Police series are always in fashion. We love solving a crime, no matter what style it is 'CSI' or 'Criminal Minds'; that goes into a false or real story or that presents us with characters that neither were nor fa or powerful female characters such as 'Vigil' either 'Mare of Easttown'.
This last series, one of Kate Winslet's great works of recent years, reminds us quite a bit 'The woman on the wall', the short police series of six episodes of about 50 minutes each one that is sweeping right now in Movistar Plus+ and on SkyShowtime and which is perfect to devour this coming weekend.
This series, which has a 7.2 on IMDb, has been created by Joe Murtagh, nominated for a BAFTA for the script of the British film 'Keep Calm' (2019) and takes us to Ireland, specifically to the fictional city of Kilkinure, in 2015. Its protagonist is Lorna Brady (Ruth Wilson), a woman who suffers from sleepwalking.
One day, she heads to her job as a seamstress, but a note left for her about her long-missing daughter will take her down an unexpected path. She will embark on a journey in which she will discover decades of misdeeds, in which She will come across cases of child trafficking and that will force her to understand why a corpse appears by chance? in her house.

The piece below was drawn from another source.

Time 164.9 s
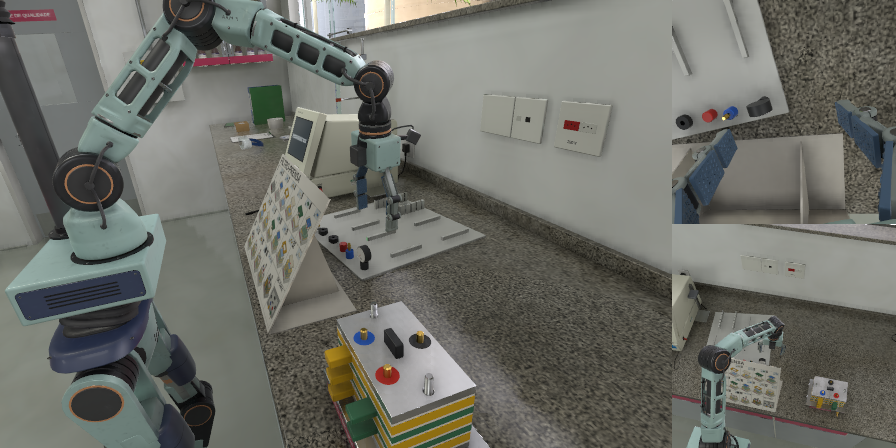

Meanwhile, in Dublin, the detective Colman Akande (Daryl McCormack) investigates the murder of his childhood priest, Father Percy Sheehan. (Stephen Brennan). Her search for him takes her directly to Kilkinure and a convent that previously housed unwed mothers. It is the same home that Lorna was forced to enter when she was pregnant and she was 15 years old. Desperate to find out what happened to her stolen baby, despite being limited by her sleepwalking, Lorna becomes Akande's main suspect. And everything gets worse because he keeps a corpse on the wall of his living room.
'The woman on the wall' and the terrible story of the Magdalene Laundries in Ireland
To understand the series you have to know what the Magdalena Laundries were. Managed by the Catholic Church from the 18th century until the mid-90s of the last century, These institutions were initially for prostitutes and later for 'immoral women' (single mothers, women expelled from their homes, who had lost their virginity before getting married, etc.). These women were used for their free labor to do horrible, heartbreaking laundry jobs. Pregnant women who ended up in laundromats had their babies taken away from them without your consent.
Lorna, the protagonist of 'The Woman in the Window', spent time in one of them, in the Kilkinure convent, which is terrifying enough for the series to overdo its horror elements (which it does). The dark and gloomy texture of the Irish countryside and Wilson's disturbing performance are enough to carry the series without so much sinister figure.
McCormack plays his big-city detective role effectively. frustrated by the slowness and lackadaisicalness of Kilkinure and his top police officer, Sergeant Aidan Massey (Simon Delaney). But as he gets closer to Lorna, he begins to reflect on what he went through in his childhood and ends up comparing the Father Percy he knew with the truth.
The best of all episodes is episode 4, which shows the devastating barbarity that Lorna and other women experienced at the hands of nuns and priests.. While some hide their trauma from her, or at least appear more fragile than problematic, Lorna is carried away by her anguish, driven by anger, bitterness, and revenge.